Apixaban is a substrate of both CYP3A4 and P-gp. Inhibitors of CYP3A4 and P-gp increase exposure to apixaban and increase the risk of bleeding. Inducers of CYP3A4 and P-gp decrease exposure to apixaban and increase the risk of stroke and other thromboembolic events.
Combined P-gp and Strong CYP3A4 Inhibitors: For patients receiving apixaban 5 mg or 10 mg twice daily, the dose of apixaban should be decreased by 50% when coadministered with drugs that are combined P-gp and strong CYP3A4 inhibitors (e.g., ketoconazole, itraconazole, ritonavir). For patients receiving apixaban at a dose of 2.5 mg twice daily, avoid co-administration with combined P-gp and strong CYP3A4 inhibitors.
Clarithromycin: Although clarithromycin is a combined P-gp and strong CYP3A4 inhibitor, pharmacokinetic data suggest that no dose adjustment is necessary with concomitant administration with apixaban.
Combined P-gp and Strong CYP3A4 Inducers: Avoid concomitant use of apixaban with combined P-gp and strong CYP3A4 inducers (e.g., rifampin, carbamazepine, phenytoin, St. John's wort) because such drugs will decrease exposure to apixaban.
Anticoagulants and Antiplatelet Agents: Co-administration of antiplatelet agents, fibrinolytics, heparin, aspirin, and chronic NSAID use increases the risk of bleeding.
APPRAISE-2, a placebo-controlled clinical trial of apixaban in high-risk, post-acute coronary syndrome patients treated with aspirin or the combination of aspirin and clopidogrel, was terminated early due to a higher rate of bleeding with apixaban compared to placebo. The rate of ISTH major bleeding was 2.8% per year with apixaban versus 0.6% per year with placebo in patients receiving single antiplatelet therapy and was 5.9% per year with apixaban versus 2.5% per year with placebo in those receiving dual antiplatelet therapy.

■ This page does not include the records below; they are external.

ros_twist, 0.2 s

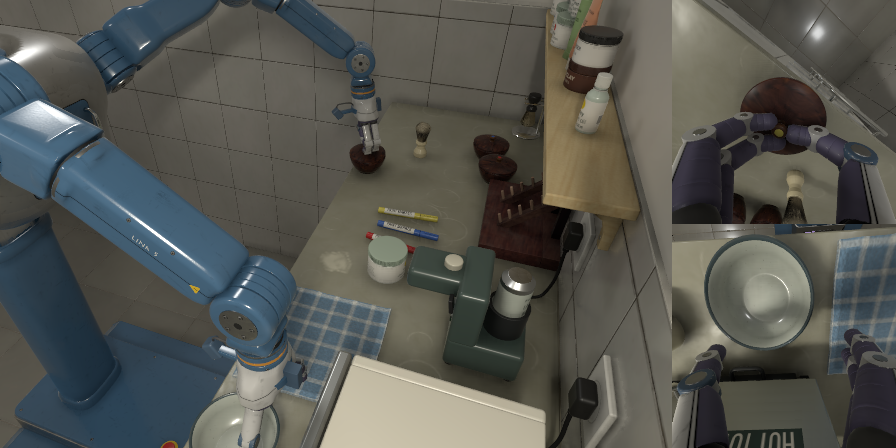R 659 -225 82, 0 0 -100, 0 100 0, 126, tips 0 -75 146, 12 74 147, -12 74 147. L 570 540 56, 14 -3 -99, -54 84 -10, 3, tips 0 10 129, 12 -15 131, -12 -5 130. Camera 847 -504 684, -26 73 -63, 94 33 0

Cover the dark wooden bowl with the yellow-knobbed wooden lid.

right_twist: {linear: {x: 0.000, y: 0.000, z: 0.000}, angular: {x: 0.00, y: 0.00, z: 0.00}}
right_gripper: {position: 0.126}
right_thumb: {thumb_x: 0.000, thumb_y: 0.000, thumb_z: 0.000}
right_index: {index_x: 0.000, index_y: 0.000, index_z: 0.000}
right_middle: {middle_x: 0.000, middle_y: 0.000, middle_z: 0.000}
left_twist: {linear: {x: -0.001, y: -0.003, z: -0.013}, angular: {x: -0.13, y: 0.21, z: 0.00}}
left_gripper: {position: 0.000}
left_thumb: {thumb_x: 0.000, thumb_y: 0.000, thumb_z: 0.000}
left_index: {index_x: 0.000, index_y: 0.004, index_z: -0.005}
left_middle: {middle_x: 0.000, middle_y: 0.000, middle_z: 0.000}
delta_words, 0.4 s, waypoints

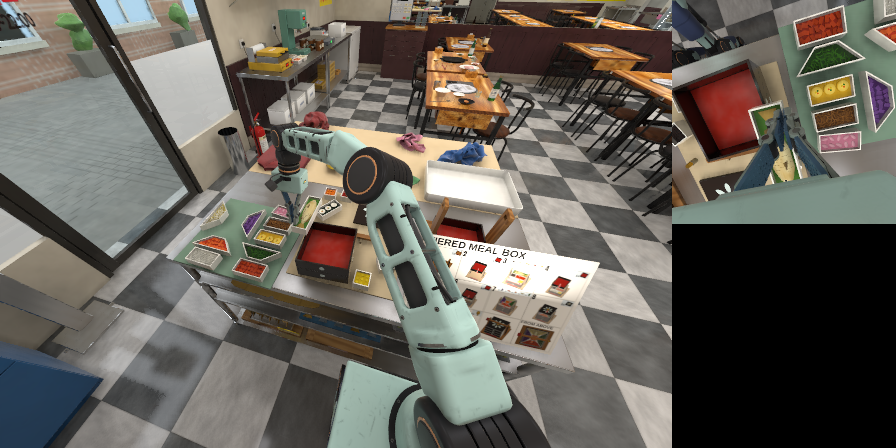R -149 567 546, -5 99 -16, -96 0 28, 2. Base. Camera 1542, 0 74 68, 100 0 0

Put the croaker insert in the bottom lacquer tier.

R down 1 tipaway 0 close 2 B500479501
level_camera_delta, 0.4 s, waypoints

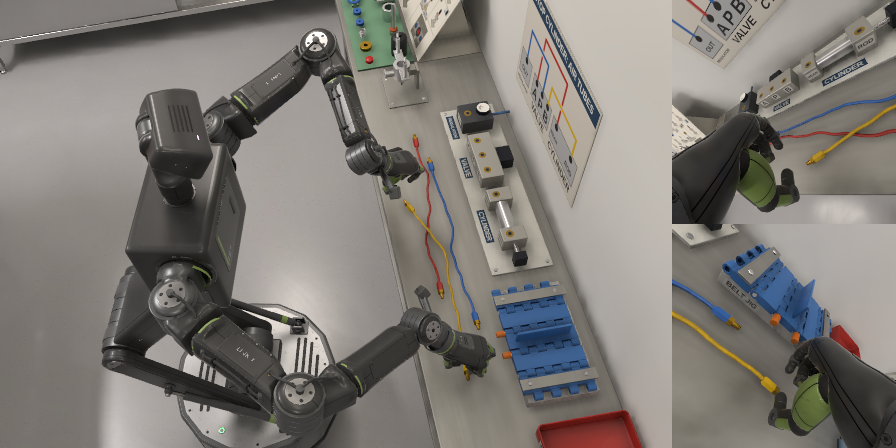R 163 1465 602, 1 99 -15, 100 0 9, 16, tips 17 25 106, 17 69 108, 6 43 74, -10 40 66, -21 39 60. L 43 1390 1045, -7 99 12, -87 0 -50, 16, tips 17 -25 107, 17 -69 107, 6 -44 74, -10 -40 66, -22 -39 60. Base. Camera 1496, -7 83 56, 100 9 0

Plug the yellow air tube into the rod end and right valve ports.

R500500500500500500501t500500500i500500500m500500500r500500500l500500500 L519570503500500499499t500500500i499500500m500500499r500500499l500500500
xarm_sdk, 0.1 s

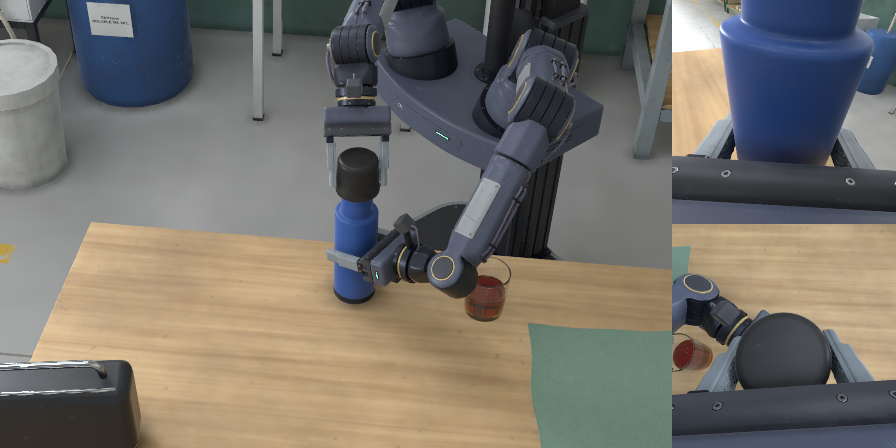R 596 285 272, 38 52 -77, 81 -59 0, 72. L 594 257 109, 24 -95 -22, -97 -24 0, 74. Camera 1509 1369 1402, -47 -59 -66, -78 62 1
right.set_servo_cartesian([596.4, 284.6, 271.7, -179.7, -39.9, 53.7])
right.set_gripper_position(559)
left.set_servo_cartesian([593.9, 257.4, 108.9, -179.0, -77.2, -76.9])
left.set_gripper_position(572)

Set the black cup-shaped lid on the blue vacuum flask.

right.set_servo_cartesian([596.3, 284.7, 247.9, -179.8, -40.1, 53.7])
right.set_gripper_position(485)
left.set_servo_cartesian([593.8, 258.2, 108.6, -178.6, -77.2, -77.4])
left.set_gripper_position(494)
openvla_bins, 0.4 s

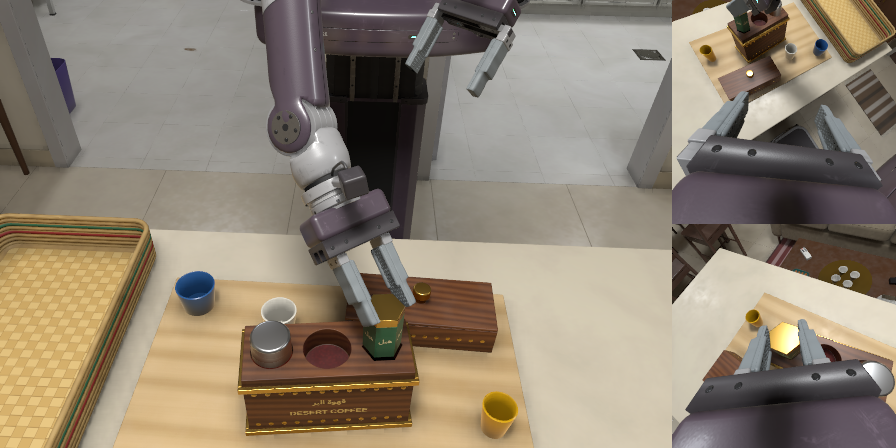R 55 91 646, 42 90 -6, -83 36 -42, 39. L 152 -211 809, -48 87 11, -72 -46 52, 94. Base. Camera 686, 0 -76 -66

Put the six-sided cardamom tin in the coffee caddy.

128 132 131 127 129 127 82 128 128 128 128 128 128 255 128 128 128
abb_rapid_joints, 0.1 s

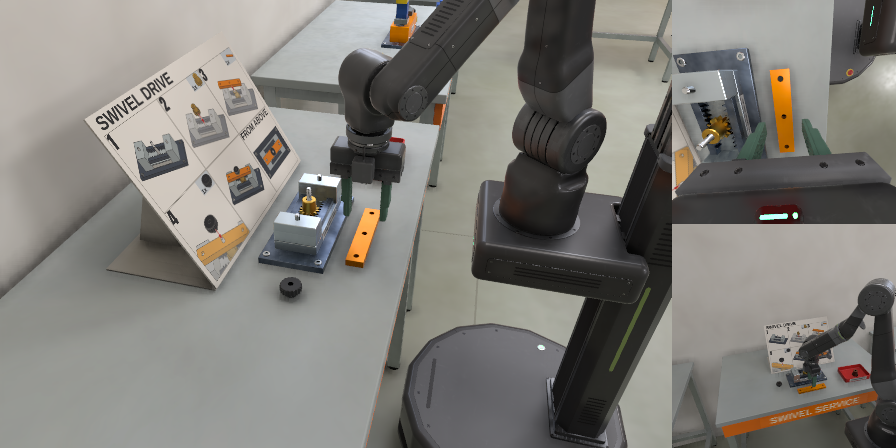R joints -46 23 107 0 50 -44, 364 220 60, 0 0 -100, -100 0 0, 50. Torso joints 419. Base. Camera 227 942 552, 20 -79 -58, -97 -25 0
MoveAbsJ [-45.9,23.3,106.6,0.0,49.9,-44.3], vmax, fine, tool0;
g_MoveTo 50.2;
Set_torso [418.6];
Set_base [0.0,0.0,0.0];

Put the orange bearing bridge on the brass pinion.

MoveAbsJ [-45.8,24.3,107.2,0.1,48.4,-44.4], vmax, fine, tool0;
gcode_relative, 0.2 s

In ARISTOTLE, concomitant use of aspirin increased the bleeding risk on apixaban from 1.8% per year to 3.4% per year and concomitant use of aspirin and warfarin increased the bleeding risk from 2.7% per year to 4.6% per year. In this clinical trial, there was limited (2.3%) use of dual antiplatelet therapy with apixaban.
Naproxen (500 mg), an inhibitor of P-gp, led to 1.5-fold and 1.6-fold increase in mean apixaban AUC and Cmax, in healthy subjects, respectively. Corresponding increases in clotting tests were observed for apixaban. No changes were observed in the effect of naproxen on arachidonic acid-induced platelet aggregation and no clinically relevant prolongation of bleeding time was observed after concomitant administration of apixaban and naproxen.
Despite these findings, apixaban should be used with caution when co-administered with NSAIDs (including ASA) because these medicinal products typically increase the bleeding risk.